Following files are added:

KokkosBatched_Gbtrf_Serial_Impl.hpp: Internal interfaces
KokkosBatched_Gbtrf_Serial_Internal.hpp: Implementation details
KokkosBatched_Gbtrf.hpp: APIs
Test_Batched_SerialGbtrf.hpp: Unit tests for that

Detailed description

It computes an LU factorization of a real general M-by-N band matrix A using partial pivoting with row interchanges.
Here, the matrix has the following shape.

A: (batch_count, ldab, n)
On entry, the matrix A in band storage. M-by-N matrix to be factored. On exit, the factors L and U from the factorization where U is stored as an upper triangular band matrix with KL+KU superdiagonals in rows 0 to KL+KU,
and the multipliers used during the factorization are stored in rows KL+KU+1 to 2*KL+KU.
IPIV: (batch_count, min(m, n))
The pivot indices; for 0 <= i < min(M,N), row i of the matrix was interchanged with row IPIV(i).
kl: The number of subdiagonals within the band of A. kl >= 0
ku: The number of superdiagonals within the band of A. ku >= 0
m: The number of rows of the matrix A. (optional)

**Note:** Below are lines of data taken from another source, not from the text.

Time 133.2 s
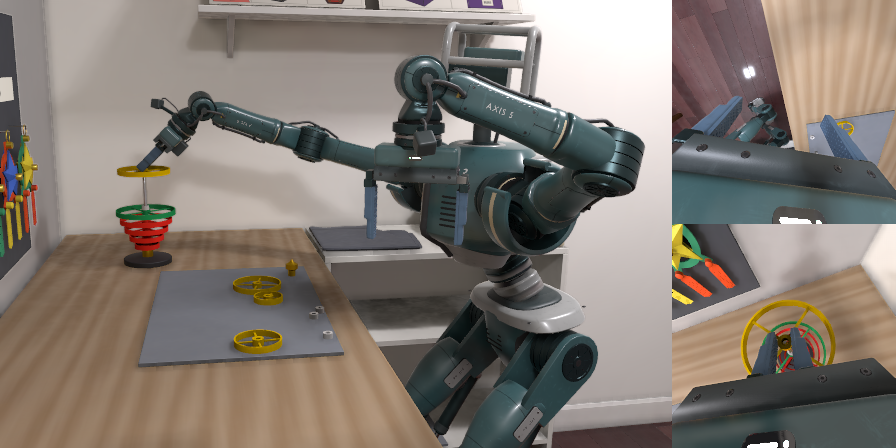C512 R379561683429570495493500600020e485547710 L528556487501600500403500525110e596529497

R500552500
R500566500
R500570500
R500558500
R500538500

Parallelization would be made in the following manner. This is efficient only when
A is given in LayoutLeft for GPUs and LayoutRight for CPUs (parallelized over batch direction).

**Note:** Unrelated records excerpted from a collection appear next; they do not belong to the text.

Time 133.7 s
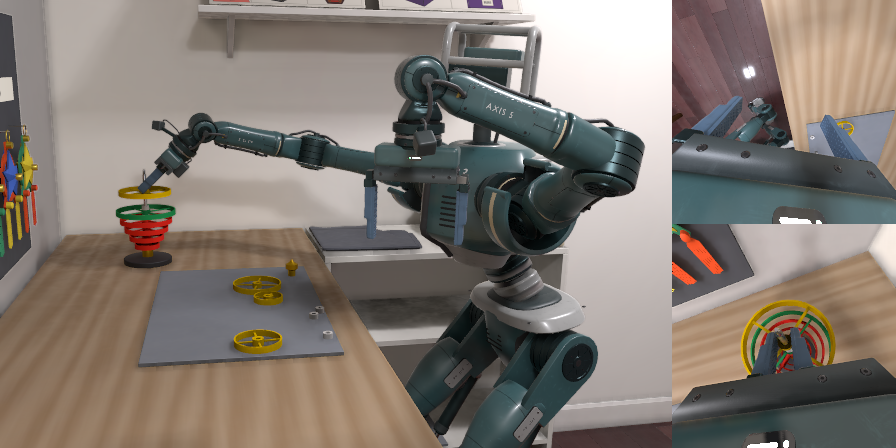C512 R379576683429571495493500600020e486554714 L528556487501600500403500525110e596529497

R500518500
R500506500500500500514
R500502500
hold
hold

Kokkos::parallel_for('gbtrf', 
    Kokkos::RangePolicy<execution_space> policy(0, n),
    [=](const int k) {
        auto aa = Kokkos::subview(m_a, k, Kokkos::ALL(), Kokkos::ALL());
        auto ipiv = Kokkos::subview(m_ipiv, k, Kokkos::ALL());

        KokkosBatched::SerialGbtrf<AlgoTagType>::invoke(aa, ipiv, kl, ku);
    });

Tests

Make a random band matrix from random A and copy it to LU. Represent A in band storage AB and factorize it with gbtrf. Then, convert AB back into full storage A and extract L and U. Make a reference by getrf to get reference L and U from LU matrix. Finally, we confirm L and U are the same.
Simple and small analytical test, i.e. choose A as follows to confirm LUB is factorized as expected.

A = [[1. -3. -2. 0.],
     [-1. 1 -3 -2],
     [2. -1. 1. -3],
     [0. 2. -1. 1.]]
LUB: [[0,       0,    0,    0],
      [0,       0,    0,   -3],
      [0,       0,    1,  1.5],
      [0,      -1, -2.5, -3.2],
      [2,    -2.5,   -3,  5.4],
      [-0.5, -0.2,    1,    0],
      [0.5,  -0.8,    0,    0]]
piv = [2 2 2 3]

lucbv

Some small clean-up needed but nothing major

blas/impl/KokkosBlas_util.hpp

batched/dense/impl/KokkosBatched_Gbtrf_Serial_Impl.hpp

batched/dense/unit_test/Test_Batched_DenseUtils.hpp

batched/dense/unit_test/Test_Batched_SerialGbtrf.hpp

lucbv · 2025-03-11T15:41:17Z

batched/dense/unit_test/Test_Batched_SerialGbtrf.hpp

+  auto h_NL1 = Kokkos::create_mirror_view_and_copy(Kokkos::HostSpace(), NL1);
+  auto h_NL2 = Kokkos::create_mirror_view_and_copy(Kokkos::HostSpace(), NL2);
+
+  RealType eps = 1.0e1 * ats::epsilon();


This looks like an arbitrary number that happens to work... how about doing an error analysis to compute the number of round off operations performed in gbtrf?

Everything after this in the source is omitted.